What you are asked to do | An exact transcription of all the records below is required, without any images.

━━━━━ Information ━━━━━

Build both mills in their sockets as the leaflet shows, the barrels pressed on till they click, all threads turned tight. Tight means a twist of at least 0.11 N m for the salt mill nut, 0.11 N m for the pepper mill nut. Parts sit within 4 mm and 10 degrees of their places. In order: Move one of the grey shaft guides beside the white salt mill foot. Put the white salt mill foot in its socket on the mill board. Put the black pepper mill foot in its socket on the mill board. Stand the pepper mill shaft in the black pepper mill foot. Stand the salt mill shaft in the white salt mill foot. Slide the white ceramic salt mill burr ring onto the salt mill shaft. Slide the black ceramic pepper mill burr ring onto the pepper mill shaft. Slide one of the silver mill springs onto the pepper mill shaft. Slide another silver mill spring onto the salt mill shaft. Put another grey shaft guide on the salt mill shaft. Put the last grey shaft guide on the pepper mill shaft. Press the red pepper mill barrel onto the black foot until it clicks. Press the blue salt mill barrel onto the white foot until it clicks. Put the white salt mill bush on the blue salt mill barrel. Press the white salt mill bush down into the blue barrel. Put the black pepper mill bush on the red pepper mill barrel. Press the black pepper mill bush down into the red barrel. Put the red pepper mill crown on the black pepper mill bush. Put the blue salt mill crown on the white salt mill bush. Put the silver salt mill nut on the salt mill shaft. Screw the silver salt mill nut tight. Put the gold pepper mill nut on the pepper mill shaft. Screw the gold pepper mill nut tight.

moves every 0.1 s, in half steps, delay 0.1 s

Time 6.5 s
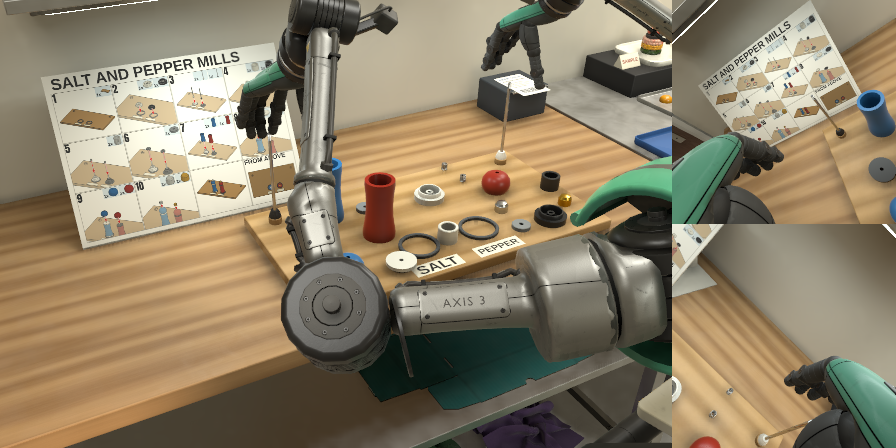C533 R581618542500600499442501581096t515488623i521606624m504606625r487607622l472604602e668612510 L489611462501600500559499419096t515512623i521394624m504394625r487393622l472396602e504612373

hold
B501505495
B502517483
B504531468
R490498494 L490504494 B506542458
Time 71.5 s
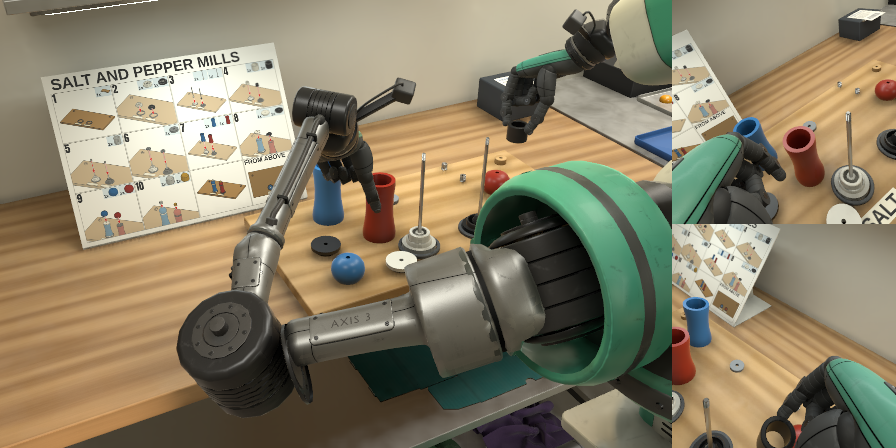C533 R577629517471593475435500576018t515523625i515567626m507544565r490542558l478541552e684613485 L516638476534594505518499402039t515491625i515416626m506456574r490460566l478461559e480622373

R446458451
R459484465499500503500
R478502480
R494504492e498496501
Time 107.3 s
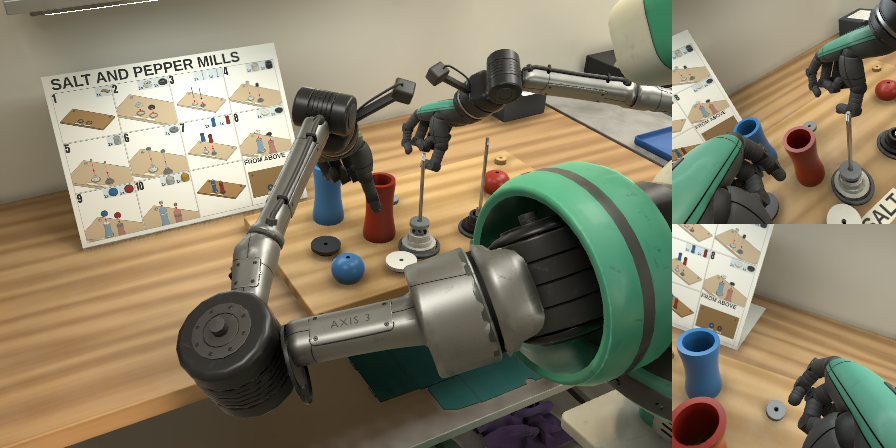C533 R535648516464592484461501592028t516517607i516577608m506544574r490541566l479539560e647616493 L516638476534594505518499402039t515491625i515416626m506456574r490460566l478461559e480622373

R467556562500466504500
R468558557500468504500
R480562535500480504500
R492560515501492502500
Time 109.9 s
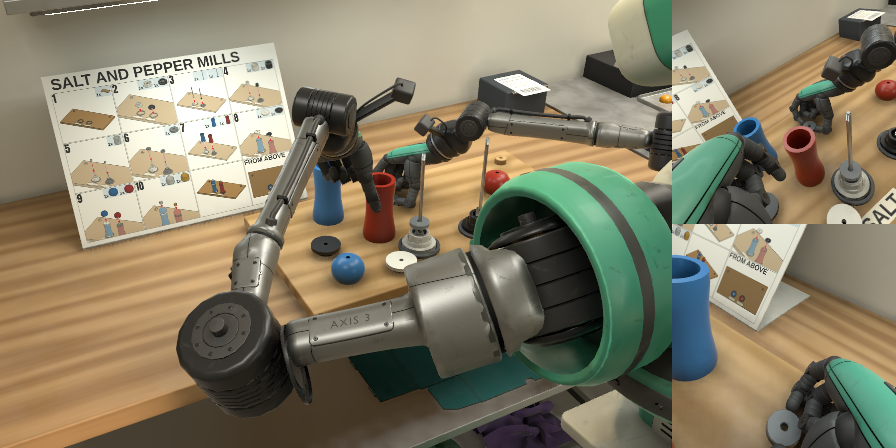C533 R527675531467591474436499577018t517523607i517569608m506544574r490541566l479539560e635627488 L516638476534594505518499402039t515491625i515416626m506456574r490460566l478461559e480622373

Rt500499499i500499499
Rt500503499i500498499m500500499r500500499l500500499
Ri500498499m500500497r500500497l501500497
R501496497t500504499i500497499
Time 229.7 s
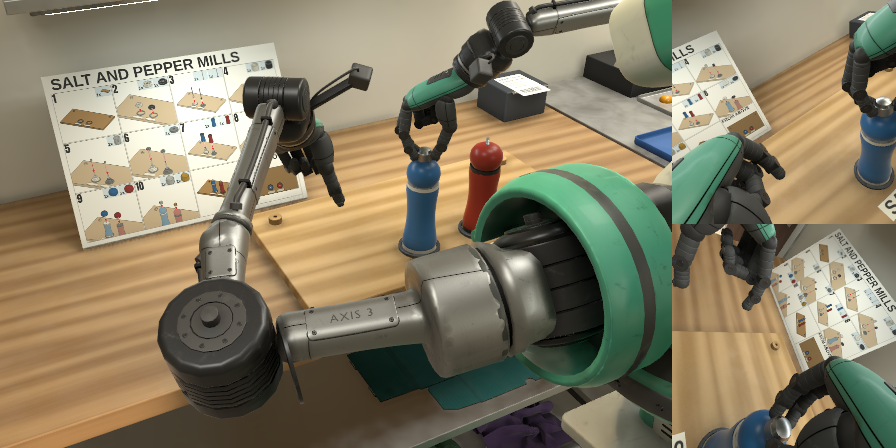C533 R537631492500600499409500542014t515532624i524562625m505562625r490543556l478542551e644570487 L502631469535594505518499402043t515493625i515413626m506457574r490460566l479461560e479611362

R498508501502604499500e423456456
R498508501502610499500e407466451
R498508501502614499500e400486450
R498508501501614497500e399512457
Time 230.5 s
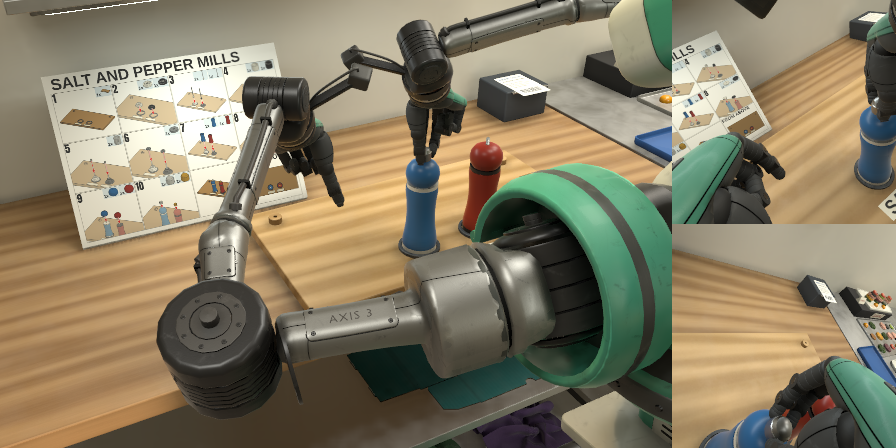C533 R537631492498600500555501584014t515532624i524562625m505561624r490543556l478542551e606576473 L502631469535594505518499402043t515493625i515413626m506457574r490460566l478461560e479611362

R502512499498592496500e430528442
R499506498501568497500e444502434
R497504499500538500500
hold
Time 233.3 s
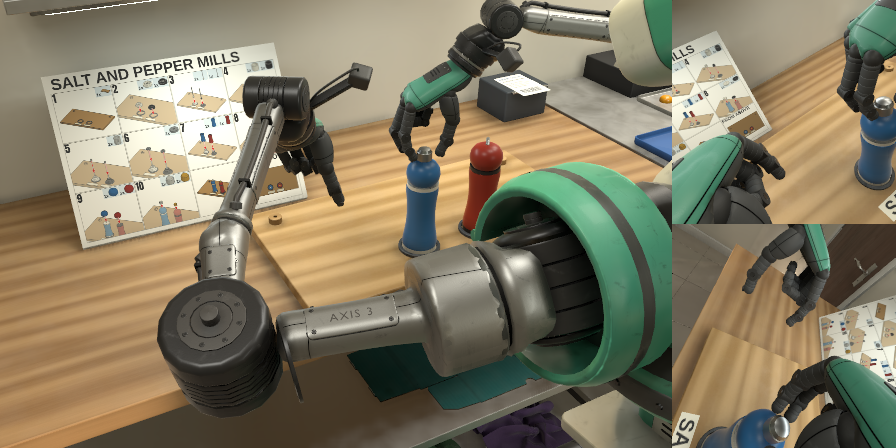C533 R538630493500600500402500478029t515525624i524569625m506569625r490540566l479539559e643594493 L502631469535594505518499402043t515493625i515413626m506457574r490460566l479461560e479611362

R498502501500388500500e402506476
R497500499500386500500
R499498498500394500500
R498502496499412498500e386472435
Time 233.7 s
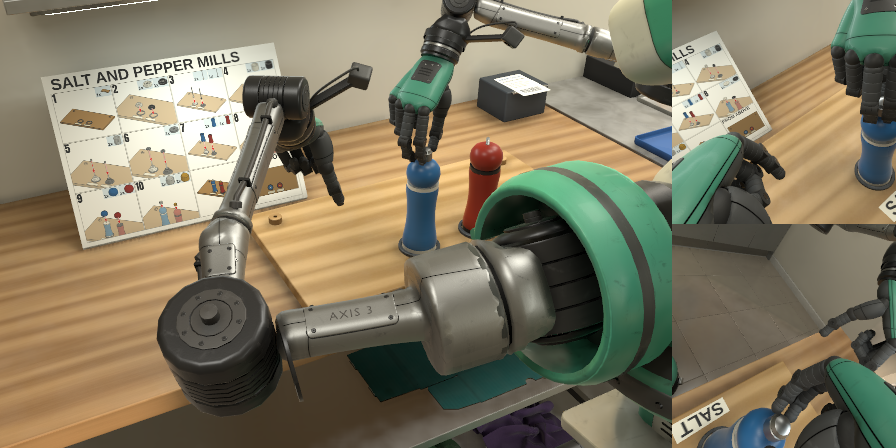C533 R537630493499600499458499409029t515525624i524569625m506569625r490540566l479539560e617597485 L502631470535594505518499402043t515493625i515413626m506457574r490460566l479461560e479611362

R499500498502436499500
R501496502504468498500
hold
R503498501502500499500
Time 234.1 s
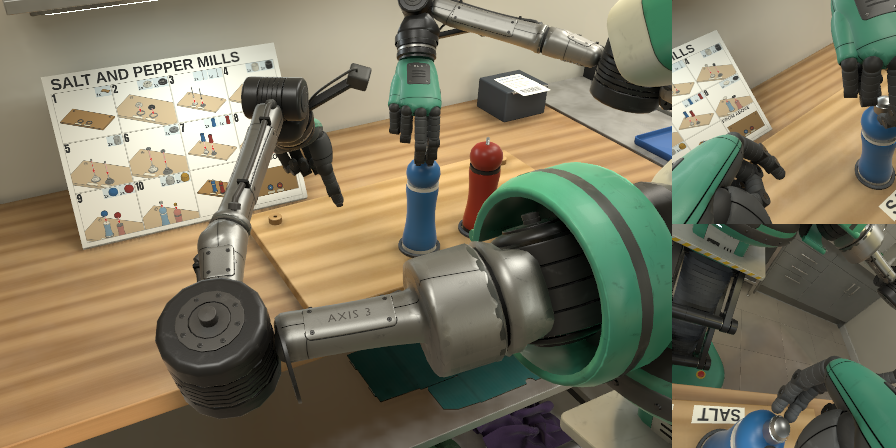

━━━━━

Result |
Build both mills in their sockets as the leaflet shows, the barrels pressed on till they click, all threads turned tight. Tight means a twist of at least 0.11 N m for the salt mill nut, 0.11 N m for the pepper mill nut. Parts sit within 4 mm and 10 degrees of their places. In order: Move one of the grey shaft guides beside the white salt mill foot. Put the white salt mill foot in its socket on the mill board. Put the black pepper mill foot in its socket on the mill board. Stand the pepper mill shaft in the black pepper mill foot. Stand the salt mill shaft in the white salt mill foot. Slide the white ceramic salt mill burr ring onto the salt mill shaft. Slide the black ceramic pepper mill burr ring onto the pepper mill shaft. Slide one of the silver mill springs onto the pepper mill shaft. Slide another silver mill spring onto the salt mill shaft. Put another grey shaft guide on the salt mill shaft. Put the last grey shaft guide on the pepper mill shaft. Press the red pepper mill barrel onto the black foot until it clicks. Press the blue salt mill barrel onto the white foot until it clicks. Put the white salt mill bush on the blue salt mill barrel. Press the white salt mill bush down into the blue barrel. Put the black pepper mill bush on the red pepper mill barrel. Press the black pepper mill bush down into the red barrel. Put the red pepper mill crown on the black pepper mill bush. Put the blue salt mill crown on the white salt mill bush. Put the silver salt mill nut on the salt mill shaft. Screw the silver salt mill nut tight. Put the gold pepper mill nut on the pepper mill shaft. Screw the gold pepper mill nut tight.

moves every 0.1 s, in half steps, delay 0.1 s

Time 6.5 s
C533 R581618542500600499442501581096t515488623i521606624m504606625r487607622l472604602e668612510 L489611462501600500559499419096t515512623i521394624m504394625r487393622l472396602e504612373

hold
B501505495
B502517483
B504531468
R490498494 L490504494 B506542458
Time 71.5 s
C533 R577629517471593475435500576018t515523625i515567626m507544565r490542558l478541552e684613485 L516638476534594505518499402039t515491625i515416626m506456574r490460566l478461559e480622373

R446458451
R459484465499500503500
R478502480
R494504492e498496501
Time 107.3 s
C533 R535648516464592484461501592028t516517607i516577608m506544574r490541566l479539560e647616493 L516638476534594505518499402039t515491625i515416626m506456574r490460566l478461559e480622373

R467556562500466504500
R468558557500468504500
R480562535500480504500
R492560515501492502500
Time 109.9 s
C533 R527675531467591474436499577018t517523607i517569608m506544574r490541566l479539560e635627488 L516638476534594505518499402039t515491625i515416626m506456574r490460566l478461559e480622373

Rt500499499i500499499
Rt500503499i500498499m500500499r500500499l500500499
Ri500498499m500500497r500500497l501500497
R501496497t500504499i500497499
Time 229.7 s
C533 R537631492500600499409500542014t515532624i524562625m505562625r490543556l478542551e644570487 L502631469535594505518499402043t515493625i515413626m506457574r490460566l479461560e479611362

R498508501502604499500e423456456
R498508501502610499500e407466451
R498508501502614499500e400486450
R498508501501614497500e399512457
Time 230.5 s
C533 R537631492498600500555501584014t515532624i524562625m505561624r490543556l478542551e606576473 L502631469535594505518499402043t515493625i515413626m506457574r490460566l478461560e479611362

R502512499498592496500e430528442
R499506498501568497500e444502434
R497504499500538500500
hold
Time 233.3 s
C533 R538630493500600500402500478029t515525624i524569625m506569625r490540566l479539559e643594493 L502631469535594505518499402043t515493625i515413626m506457574r490460566l479461560e479611362

R498502501500388500500e402506476
R497500499500386500500
R499498498500394500500
R498502496499412498500e386472435
Time 233.7 s
C533 R537630493499600499458499409029t515525624i524569625m506569625r490540566l479539560e617597485 L502631470535594505518499402043t515493625i515413626m506457574r490460566l479461560e479611362

R499500498502436499500
R501496502504468498500
hold
R503498501502500499500
Time 234.1 s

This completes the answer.